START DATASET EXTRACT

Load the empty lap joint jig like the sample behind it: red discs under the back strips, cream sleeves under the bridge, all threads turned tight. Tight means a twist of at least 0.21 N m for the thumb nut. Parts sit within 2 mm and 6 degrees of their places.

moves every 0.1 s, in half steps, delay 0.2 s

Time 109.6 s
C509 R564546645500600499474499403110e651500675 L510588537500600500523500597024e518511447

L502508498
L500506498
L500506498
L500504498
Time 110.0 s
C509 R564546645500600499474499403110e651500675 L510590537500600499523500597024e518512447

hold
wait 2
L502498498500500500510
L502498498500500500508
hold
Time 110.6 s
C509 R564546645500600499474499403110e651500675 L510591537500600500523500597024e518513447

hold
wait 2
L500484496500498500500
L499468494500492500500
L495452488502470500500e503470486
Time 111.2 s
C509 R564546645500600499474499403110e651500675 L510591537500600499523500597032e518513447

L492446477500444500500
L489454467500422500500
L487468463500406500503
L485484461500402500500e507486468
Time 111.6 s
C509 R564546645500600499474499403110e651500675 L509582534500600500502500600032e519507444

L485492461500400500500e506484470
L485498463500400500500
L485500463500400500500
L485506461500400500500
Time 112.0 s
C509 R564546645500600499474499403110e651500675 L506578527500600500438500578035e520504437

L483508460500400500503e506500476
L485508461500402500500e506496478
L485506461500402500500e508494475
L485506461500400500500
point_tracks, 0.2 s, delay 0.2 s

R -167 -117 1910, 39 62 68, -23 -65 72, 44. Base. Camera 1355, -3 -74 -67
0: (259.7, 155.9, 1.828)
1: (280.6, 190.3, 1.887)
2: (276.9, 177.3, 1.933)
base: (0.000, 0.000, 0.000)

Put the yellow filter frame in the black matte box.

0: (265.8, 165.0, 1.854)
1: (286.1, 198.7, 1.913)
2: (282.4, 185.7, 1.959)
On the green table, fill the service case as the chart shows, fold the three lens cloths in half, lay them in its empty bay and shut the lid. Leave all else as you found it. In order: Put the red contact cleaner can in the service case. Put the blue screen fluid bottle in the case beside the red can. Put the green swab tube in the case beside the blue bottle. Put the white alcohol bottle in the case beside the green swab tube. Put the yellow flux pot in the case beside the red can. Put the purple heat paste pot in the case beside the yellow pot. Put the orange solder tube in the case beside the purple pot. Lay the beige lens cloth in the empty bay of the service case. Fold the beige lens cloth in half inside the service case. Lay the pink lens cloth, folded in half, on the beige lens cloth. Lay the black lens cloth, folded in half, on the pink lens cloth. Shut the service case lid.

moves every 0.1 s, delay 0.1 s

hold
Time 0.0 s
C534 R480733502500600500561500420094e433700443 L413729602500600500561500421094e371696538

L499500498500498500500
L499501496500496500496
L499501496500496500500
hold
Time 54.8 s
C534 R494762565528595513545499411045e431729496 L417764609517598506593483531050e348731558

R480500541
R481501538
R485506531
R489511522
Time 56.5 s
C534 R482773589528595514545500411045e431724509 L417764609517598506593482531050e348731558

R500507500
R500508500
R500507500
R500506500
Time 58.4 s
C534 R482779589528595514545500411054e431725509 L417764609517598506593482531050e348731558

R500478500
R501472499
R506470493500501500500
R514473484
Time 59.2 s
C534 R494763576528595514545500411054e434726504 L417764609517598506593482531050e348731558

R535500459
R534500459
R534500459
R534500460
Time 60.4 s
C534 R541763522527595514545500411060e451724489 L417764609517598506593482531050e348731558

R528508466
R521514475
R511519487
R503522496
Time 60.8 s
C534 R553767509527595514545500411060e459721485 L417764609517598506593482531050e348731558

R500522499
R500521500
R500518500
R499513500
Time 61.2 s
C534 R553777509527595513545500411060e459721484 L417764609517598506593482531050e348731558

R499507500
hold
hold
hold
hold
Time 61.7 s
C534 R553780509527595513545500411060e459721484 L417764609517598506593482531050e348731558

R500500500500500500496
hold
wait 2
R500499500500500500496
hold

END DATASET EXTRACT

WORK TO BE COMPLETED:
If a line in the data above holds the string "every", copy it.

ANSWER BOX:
moves every 0.1 s, in half steps, delay 0.2 s
moves every 0.1 s, delay 0.1 s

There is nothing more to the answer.